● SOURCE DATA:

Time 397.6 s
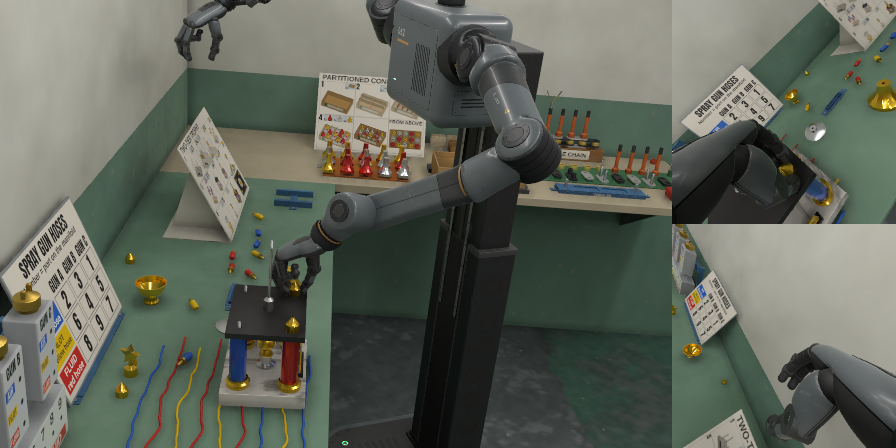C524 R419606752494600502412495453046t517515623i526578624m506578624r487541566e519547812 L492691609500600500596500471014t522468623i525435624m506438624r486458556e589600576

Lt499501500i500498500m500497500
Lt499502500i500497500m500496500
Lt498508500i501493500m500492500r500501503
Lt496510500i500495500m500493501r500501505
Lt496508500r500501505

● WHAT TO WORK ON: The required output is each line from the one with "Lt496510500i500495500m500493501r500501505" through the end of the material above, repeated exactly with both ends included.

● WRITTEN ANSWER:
Lt496510500i500495500m500493501r500501505
Lt496508500r500501505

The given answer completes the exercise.